The following corrects this:

Where NUMBER_CALCULATION = 2435.995
  1. Utilizing number_format leads to an integer with grouped thousands: number_format(NUMBER_CALCULATION) = 2,436.
  2. Adding a "floor" inside "number_format" ensures that it always rounds down: number_format(floor(NUMBER_CALCULATION)) = 2,435. (However, we want this rounded up when decimals are .995 - .999 which round up to 1.00.)
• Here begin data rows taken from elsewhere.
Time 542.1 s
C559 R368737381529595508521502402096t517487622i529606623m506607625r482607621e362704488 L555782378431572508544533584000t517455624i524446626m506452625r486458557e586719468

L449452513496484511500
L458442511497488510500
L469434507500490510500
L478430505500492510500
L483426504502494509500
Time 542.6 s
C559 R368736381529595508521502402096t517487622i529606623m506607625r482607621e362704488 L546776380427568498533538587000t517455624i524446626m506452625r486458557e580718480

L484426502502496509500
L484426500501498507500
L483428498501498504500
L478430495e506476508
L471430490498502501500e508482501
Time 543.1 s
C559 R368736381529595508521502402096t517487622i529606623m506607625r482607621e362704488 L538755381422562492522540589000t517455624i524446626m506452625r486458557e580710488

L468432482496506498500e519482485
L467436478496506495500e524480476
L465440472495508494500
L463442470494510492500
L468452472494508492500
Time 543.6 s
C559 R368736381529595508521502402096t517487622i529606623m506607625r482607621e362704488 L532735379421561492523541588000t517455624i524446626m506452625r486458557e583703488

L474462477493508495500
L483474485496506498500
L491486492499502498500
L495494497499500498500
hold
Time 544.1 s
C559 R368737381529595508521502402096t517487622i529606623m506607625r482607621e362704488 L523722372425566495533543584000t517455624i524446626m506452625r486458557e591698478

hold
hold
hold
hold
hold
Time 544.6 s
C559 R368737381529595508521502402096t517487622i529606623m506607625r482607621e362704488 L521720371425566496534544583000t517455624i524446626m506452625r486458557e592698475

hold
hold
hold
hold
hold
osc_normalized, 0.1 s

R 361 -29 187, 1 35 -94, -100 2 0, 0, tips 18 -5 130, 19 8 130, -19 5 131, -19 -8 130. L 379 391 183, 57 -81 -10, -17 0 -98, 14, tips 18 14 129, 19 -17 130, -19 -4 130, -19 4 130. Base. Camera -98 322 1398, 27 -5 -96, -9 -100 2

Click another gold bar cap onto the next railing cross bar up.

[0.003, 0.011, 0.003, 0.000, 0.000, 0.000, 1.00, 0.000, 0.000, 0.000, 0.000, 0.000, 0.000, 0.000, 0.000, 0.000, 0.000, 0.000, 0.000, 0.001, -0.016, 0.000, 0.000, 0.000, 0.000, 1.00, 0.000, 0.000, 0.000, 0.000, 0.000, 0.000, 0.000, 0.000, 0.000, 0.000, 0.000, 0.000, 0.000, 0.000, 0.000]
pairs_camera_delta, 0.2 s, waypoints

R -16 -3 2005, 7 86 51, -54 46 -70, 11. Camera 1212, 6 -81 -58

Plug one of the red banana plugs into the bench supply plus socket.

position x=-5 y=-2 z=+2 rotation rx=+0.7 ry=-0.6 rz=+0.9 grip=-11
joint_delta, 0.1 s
  3. Utilizing sprintf("%.2f", round(NUMBER_CALCULATION,2) - floor(NUMBER_CALCULATION)) gives us the decimals including trailing zeros, though this particular example = 1.00.
  4. The one's place would need to be raised in this example but not in instances of 0.00-0.99, so: number_format(floor(NUMBER_CALCULATION + sprintf("%.2f", round(NUMBER_CALCULATION,2) - floor(NUMBER_CALCULATION))) = 2,436.
  5. Incorporating "substr" removes the beginning zero or one: substr(sprintf("%.2f", round(NUMBER_CALCULATION,2) - floor(NUMBER_CALCULATION)),1,3) = .00.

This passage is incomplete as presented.